Sebastian Krzywak's paintings are layered. The artist paints them successively on top of each other, changing techniques and types of paint. He often pours a bit of paint straight onto the canvas and spreads it using the force of gravity, which does not guarantee a precise form, but allows him to limit the area of action and secures an empty field. The artist also likes to use spray paints. In these cases, his painting literally happens in the air and the area covered with the stencil is as important as the one painted over. The importance of leaving space and covering the space with colour become interlinked in dynamic tension. To some extent, it is negative painting, reversing the order of painting, deconstructive, but also visually satisfying, temperature-matched, attractive to look at.

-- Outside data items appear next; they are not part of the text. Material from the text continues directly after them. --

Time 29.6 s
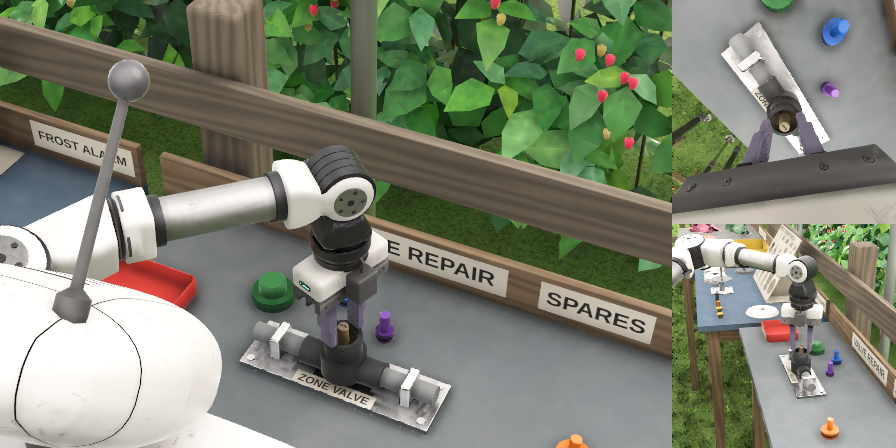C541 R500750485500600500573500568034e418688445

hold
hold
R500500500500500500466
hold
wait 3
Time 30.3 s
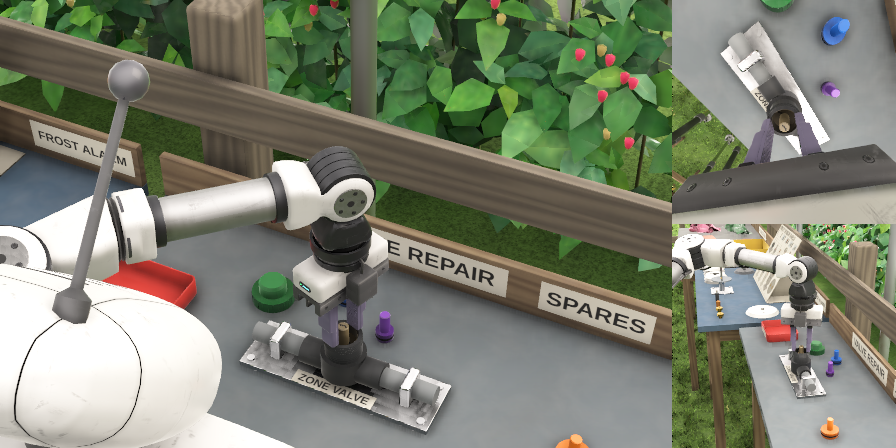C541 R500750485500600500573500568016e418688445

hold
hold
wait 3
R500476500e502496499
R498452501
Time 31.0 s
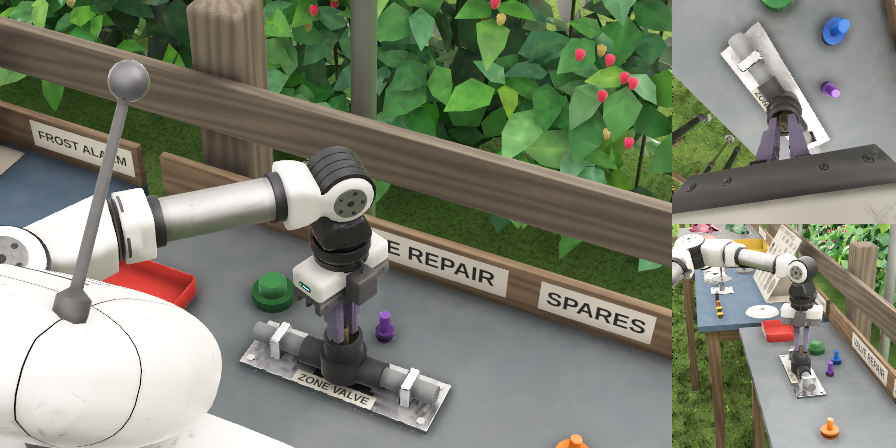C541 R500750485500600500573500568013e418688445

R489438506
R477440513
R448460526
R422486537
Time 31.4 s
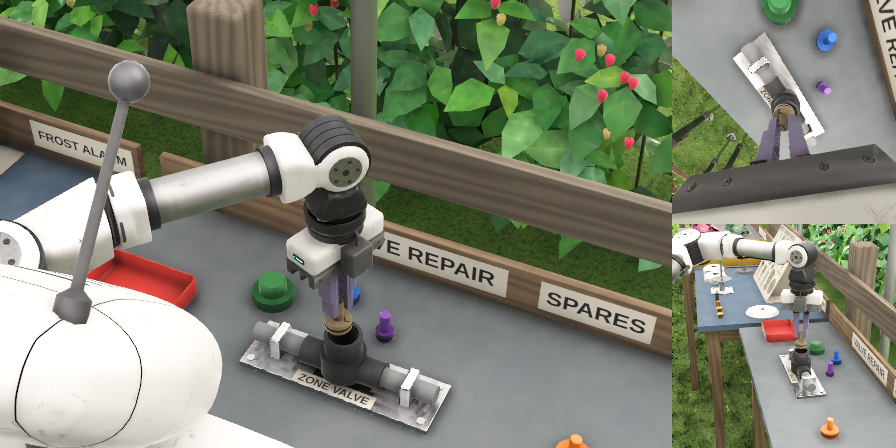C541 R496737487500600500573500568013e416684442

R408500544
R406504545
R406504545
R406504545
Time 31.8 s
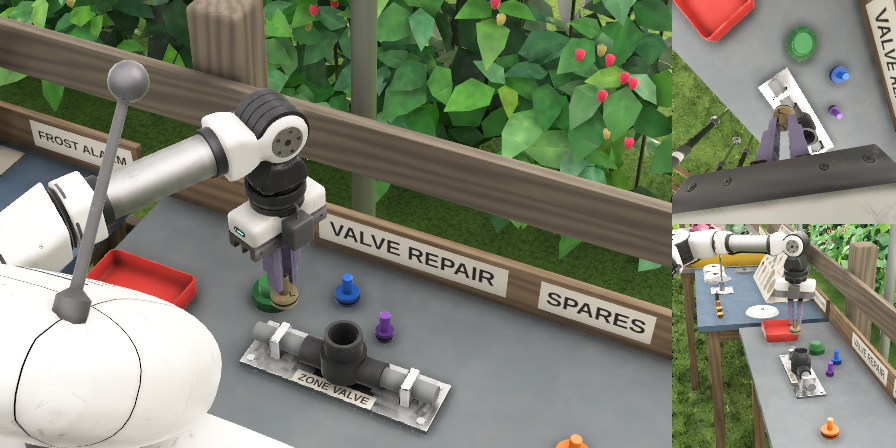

It is also, in a sense, deeply romantic and, despite the lack of figuration, narrative. Successive plans, successive layers and events happen in a sequence, they interact, determine one another, struggle against one another and strive for a common goal in their relationships.   
  
It is not easy to free your eyes from the strengths of Sebastian Krzywak's paintings: from the energized composition, dynamically outlined spots, aggressive cuts, subtle values and spectacular gradients, effects that appear suddenly and are subtly cut off. In almost all his paintings all this coexists along small autonomous areas – white spots. Interestingly, they are never pure white, but always come in several shades that falsify the symbolic dimension of this colour. White has an exceptionally strong semiotic character. Purity, identified with whiteness, was arbitrarily filled with moral properties, associated with the absence of sin, innocence, goodness and even holiness. Its use and hypervalorization are not limited to the sacred domain, but are equally strong in secular, including contemporary mythology. In medicine, white symbolises purity and freedom from contamination. At the same time, it symbolises the sphere of advanced technologies, creativity, innovation; white is interpreted as an open field of new possibilities. The famous Japanese designer and design theorist Kenya Hara devotes a lot of space to a blank page in his monograph White. In his opinion, the mere contact with the white surface triggers creativity. White is close to Ma. Just as an empty vessel inspires to be filled, a blank piece of paper or a new file enable and stimulate imagination. Whiteness and emptiness have both spiritual and practical meaning here: they are a necessary condition for creating and experiencing everyday life more fully, a life in which simplicity and subtlety become the most desirable means of expression. In Krzywak's painting we get several types of white, each of which is ambiguous and ready-made in some way. Some of them will be an abundance and excess of light, others will be a carrier of shadow and a trigger for darkness, all of them – an important landmark. Each use of white and emptiness makes the sequence of successive painting events even more dynamic and dramatic, almost narrative.  
  
Good stories, those that arouse emotions and can lead to the highest accumulation of tension, are distinguished by a very general narrative pattern that can be reduced to the process of limiting possibilities. While in the first scene the protagonist is free to do absolutely anything, the more the action unfolds, the more his field of possibilities narrows. With each decision and twist of fate, necessity replaces contingency, until the finale when only one thing remains. Luke Skywalker must finally forgive his father, Hamlet must die, and Antigone must die twofold. The final layers of Sebastian Krzywak's spray paintings do not leave space for any corrections, they must be successful. In this way, the entire effort is put to a test at the very last moment. One mistake or a wrong decision can thwart all expectations. Sebastian Krzywak's paintings are like perfect stories. They are a record of a sequence of events, often very dramatic, mutually contradictory, cancelling each other, and yet brought to a point where nothing else can happen and the apparent chaos is brought to a state of a dynamic equilibrium.